В своем пассаже Арагон предстает странником наподобие Одиссея, но он больше похож не на отстраненного фланера, а на активного археолога. В этом качестве он не обособлен от своего исследовательского поля, поскольку производимые им сопоставления вызывают не только исторические озарения, но и «моральное замешательство» (P 122). Пассаж у Арагона — это не только пространство грезы; в более нездешнем регистре места, «тревожно именуемые пассажами» (P 28), являются одновременно матками и могилами, пространствами материнскими (даже внутриутробными) и вместе с тем хтоническими. В этом смысле пассаж действительно «озарен инстинктами» его исследователя (P 61), «двойной игрой любви и смерти, разыгрываемой Либидо» (P 47).

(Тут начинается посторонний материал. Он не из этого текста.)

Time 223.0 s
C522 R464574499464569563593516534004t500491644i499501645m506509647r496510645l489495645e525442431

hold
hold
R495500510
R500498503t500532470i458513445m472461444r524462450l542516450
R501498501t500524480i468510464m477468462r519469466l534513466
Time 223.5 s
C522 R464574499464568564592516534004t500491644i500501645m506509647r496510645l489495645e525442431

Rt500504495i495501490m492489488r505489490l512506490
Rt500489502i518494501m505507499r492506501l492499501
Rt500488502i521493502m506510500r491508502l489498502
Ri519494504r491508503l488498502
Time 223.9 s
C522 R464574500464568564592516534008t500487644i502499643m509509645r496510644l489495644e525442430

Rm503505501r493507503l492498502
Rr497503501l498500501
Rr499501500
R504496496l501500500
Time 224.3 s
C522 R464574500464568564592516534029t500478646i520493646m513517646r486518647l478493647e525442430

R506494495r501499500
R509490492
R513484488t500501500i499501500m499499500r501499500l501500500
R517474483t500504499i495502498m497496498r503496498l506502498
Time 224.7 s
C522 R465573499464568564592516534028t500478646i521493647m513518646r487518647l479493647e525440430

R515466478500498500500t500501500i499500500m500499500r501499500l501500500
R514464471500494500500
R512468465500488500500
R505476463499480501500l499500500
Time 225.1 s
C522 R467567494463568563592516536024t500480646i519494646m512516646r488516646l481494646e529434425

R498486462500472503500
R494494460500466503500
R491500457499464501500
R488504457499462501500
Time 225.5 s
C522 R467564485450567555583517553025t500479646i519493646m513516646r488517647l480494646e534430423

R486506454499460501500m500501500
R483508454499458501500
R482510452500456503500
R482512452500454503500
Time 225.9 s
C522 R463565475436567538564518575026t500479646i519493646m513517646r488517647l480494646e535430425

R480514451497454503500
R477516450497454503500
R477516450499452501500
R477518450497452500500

Важно, что Арагон приходит здесь к пониманию этих психических конфликтов в терминах исторических противоречий и наоборот. «Наши города населены неузнанными сфинксами» (P 28), пишет он, однако если современный Эдип, «в свою очередь, расспросит их, то перед ним откроются лишь его собственные глубины, в которые он вновь проникнет благодаря этим безликим монстрам» (P 28). Эта связь между историческими загадками старомодного и психическими энигмами нездешнего принципиальна для Арагона, и ею определяется амбивалентность «Парижского крестьянина». Ведь оживляя старомодное и наделяя его подрывной силой в настоящем, нездешнее грозит ошеломить субъекта, как оно ошеломляет Арагона в заключительной части его текста: «Что случилось с моей бедной уверенностью, которую я так лелеял, в этом великом головокружении, где сознание понимает, что оно — не более чем один из уровней бездонной глубины? Я — лишь один из моментов вечного падения» (P 122–123). Такова судьба сюрреалистического субъекта, когда нездешнее не рекуперируется.

* * *

Если Арагон в «Парижском крестьянине» возвращается в пассаж XIX века, то Эрнст в трех своих коллажных романах — «Сто(без)головой женщине» (1929), «Сне маленькой девочки, которая хотела стать кармелиткой» (1930) и «Неделе доброты» (1934) — вспоминает интерьер того же столетия. В этих работах Эрнст использует изображения XIX века, в основном репродукции салонной живописи и иллюстрации из мелодраматических романов, а также из старых каталогов товаров и научных журналов, создавая из них коллажи, объединенные в энигматичные нарративы. Первый из этих романов, название которого, «Сто(без)головая женщина»[471], Гидион интерпретирует как «символическое именование девятнадцатого столетия»[472], наполнен сценами насилия. Скандальность двух других, «Сна маленькой девочки» и «Недели доброты», пронизанных сюрреалистическим антиклерикализмом, носит более конвенциональный характер: в первом речь идет о девочке, чья мечта о жизни, посвященной Богу, оказывается перверсивной пародией на религиозное служение, в то время как вторая представляет собой собрание семи смертных грехов — своего рода антимолитвенник или пародийный часослов. Смысл этих романов заключается, однако, не в этих фрагментарных сюжетных линиях; он связан с неявной мизансценой бессознательного.